Professors face class cancellations

Aaron Romero, Copy Editor

Editor’s Note: Requests for comments from Dallas College provosts were not returned for this story.

Over the summer, Dallas College administrators raised the minimum enrollment number for many classes. This change has created issues for adjunct faculty and was detrimental to several professors, especially those within the English for Speakers of Other Languages program. This is just one of the problems the ESOL program has faced this semester.
Minimum enrollment is the minimum number of students that a class section is required to have to be held in a semester. If the minimum enrollment is not met by a certain date before the beginning of the semester, the class is canceled.
Jamileh Stroman, an English for speakers of other languages professor at Brookhaven Campus, said that until the Spring 2020 semester, she would have up to 15 students in a section, but that number has now become the minimum required for her classes to continue.
“I have 10 different classes that were put together to make five classes that I’m paid for,” Stroman said. “I am teaching one class for free because I cannot put those two classes together,” she said.
And combining classes did not always mean simply combining multiple sections of students taking the same course into a larger section. “They gave me a class that is [ESOL 0041] reading and [ESOL 0042] reading, which does not work at all,” Stroman said.
Stroman said ESOL 0041 is a beginner’s reading class where students learn basic vocabulary used in everyday life, while students in ESOL 0042 learn vocabulary for college and university courses.
“It wouldn’t be fair to the 041 [students] because they couldn’t do the work of 042, and it wouldn’t be fair to 042 [students] because they don’t need 041 again,” she said.
Brian McClung, an ESOL and Italian professor at Brookhaven, said he also lost classes due to low enrollment.
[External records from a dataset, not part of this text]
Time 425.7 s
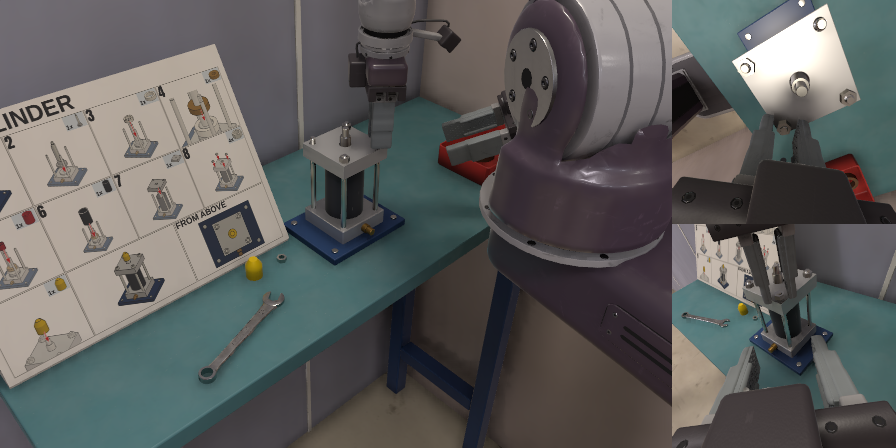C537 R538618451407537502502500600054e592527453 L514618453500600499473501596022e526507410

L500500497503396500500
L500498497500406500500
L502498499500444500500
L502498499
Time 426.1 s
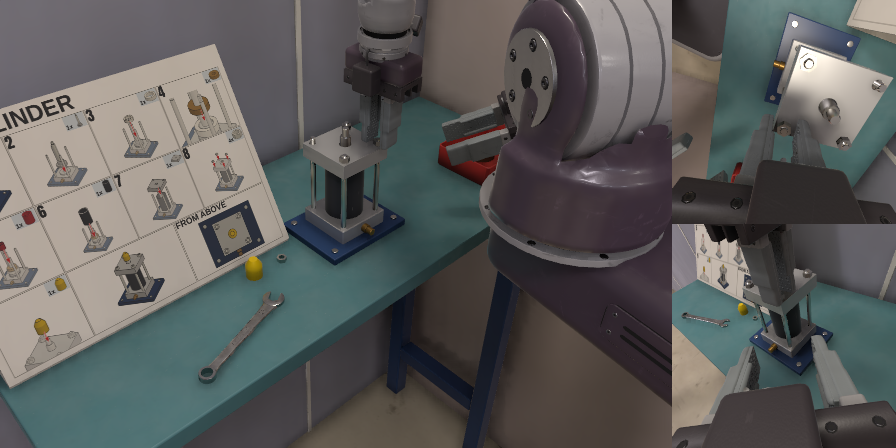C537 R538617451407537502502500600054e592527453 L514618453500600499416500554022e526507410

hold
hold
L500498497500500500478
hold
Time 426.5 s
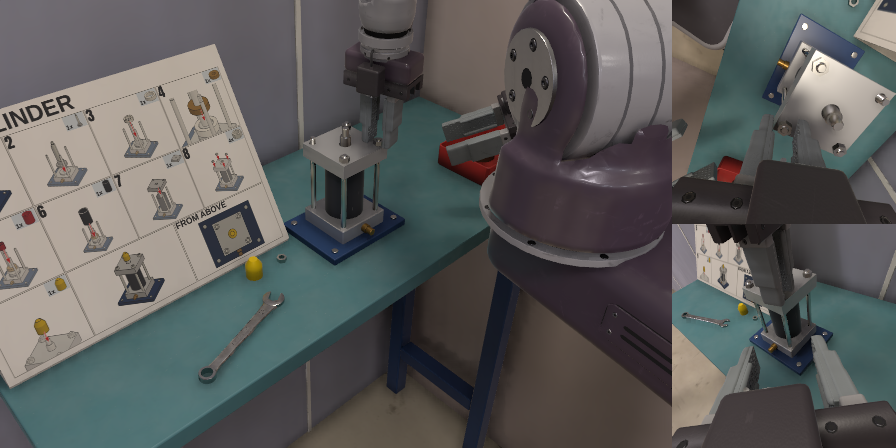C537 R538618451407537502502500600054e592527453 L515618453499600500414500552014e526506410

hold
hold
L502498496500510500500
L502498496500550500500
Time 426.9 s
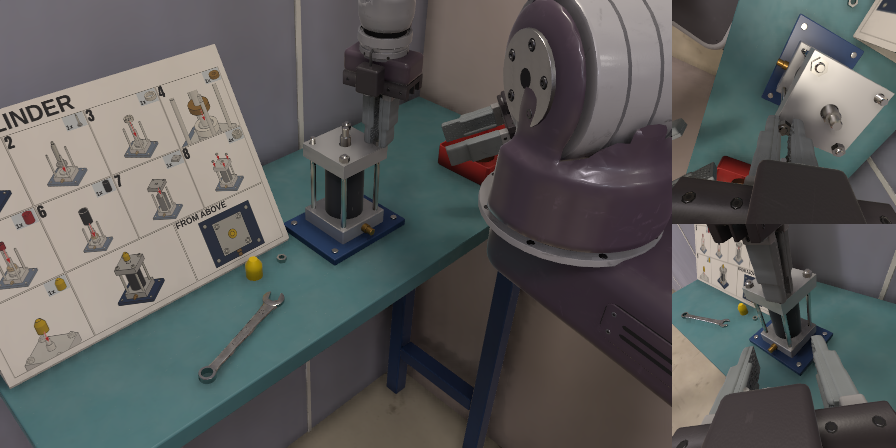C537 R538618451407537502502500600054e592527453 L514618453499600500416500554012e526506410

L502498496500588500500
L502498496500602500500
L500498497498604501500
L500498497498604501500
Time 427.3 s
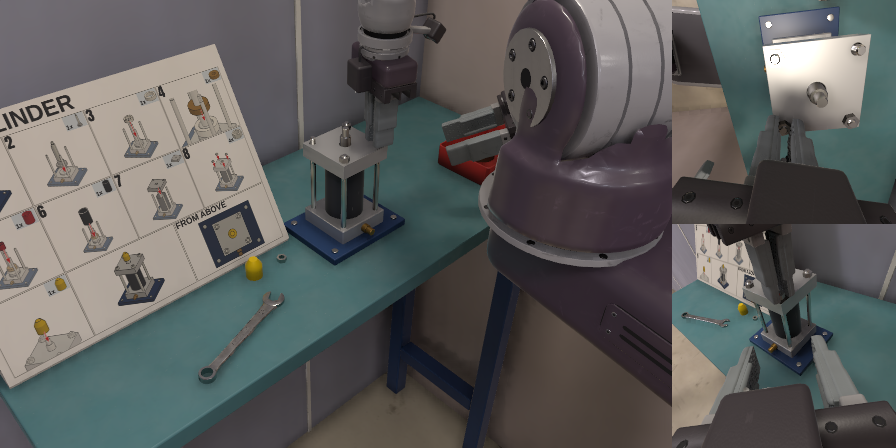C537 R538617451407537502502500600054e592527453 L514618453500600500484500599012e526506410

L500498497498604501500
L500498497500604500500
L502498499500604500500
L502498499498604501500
While he was originally scheduled to teach six sections — three of writing and three of grammar — he is only teaching one of each. He said the situation could have been handled better and that raising the minimum number of students only made things worse. He also said that due to low enrollment very few ESOL classes took place in the summer.
In an email to The Courier, McClung explained the reasoning of the administration. “They said that they were doing this because they needed to ‘run a tight ship’ [be very careful with money] during the pandemic,” he said.
According to The Chronicle of Higher Education, higher education has lost about a tenth of the workers it had before the pandemic, and some programs and degree offerings might be gone for good, even after the distribution of a vaccine for COVID-19.
McClung said he has not had problems moving to online classes because he has been teaching Italian online for many years, but that with ESOL, it is a different story. He said the textbook they are using does not have good online resources. “Some ESOL students don’t really have strong computer skills,” he also said.
ADJUNCTS
Adjunct professors have had an even rougher time. The ESOL program at Brookhaven does not currently have any adjunct faculty due to the small number of classes available, McClung said.
According to the American Association of University Professors’ 2019-2020 report, part-time professors made up 52% of the faculty at institutions in the country. But, according to The Boston Globe, the pandemic has caused thousands of adjuncts across the country to see their careers affected.
Sam Govea, executive dean of the School of Law and Public Service at Brookhaven, said he works with around 100 adjuncts spread across all disciplines. Most of them teach history, psychology and government, which are the courses with highest enrollment.
“The adjuncts may not have gotten as many classes this semester as they typically would have,” Govea said. He attributes this to full-time teachers not being confined to time frames, or class periods, that prevented them from teaching more hours. “As a result, more of our full-timers are getting to teach extra classes, which is great, because they have always wanted to teach extra classes. But that means that our part-time instructors do not get as many classes because the full-timers are getting them,” he said.
However, Govea said, his faculty had more total enrollment than ever this semester, and several of their classes reached their caps of 37 students. “There’s this idea that online is easier,” Govea said. “So I think, for some folks, when the decision was made that this is going to go online, they thought, ‘Oh, open book tests. Wow. OK, I can do that.’”
SPECIAL CHALLENGES FOR ESOL
Along with the pandemic, the ESOL program has faced special challenges of its own. Guidelines established by the Student and Exchange Visitor Program in July raised questions about whether international students could stay in the U.S., which deeply affected the ESOL program. “Some of my students that I’m teaching right now are actually physically in Brazil, Korea [or] Turkey,” Stroman said. “They are not even here in the U.S., so it has been detrimental for enrollment in our program.”
This is on top of the broader challenges teaching online poses to many professors, such as Stroman, who has taught in person for many years. Stroman said she schedules long sessions with Brookhaven’s IT staff to be more effective online.
“I am not a technology person,” she said. “And I really did not have the skills for that, but I am working very hard to get them.”
Stroman said she is trying to reinvent herself in the face of the current situation. She said she has been studying to teach Spanish since this summer. “If ESOL classes continue to be canceled and put together in a way that is not good for the students,” Stroman said, “I am preparing to teach something else.”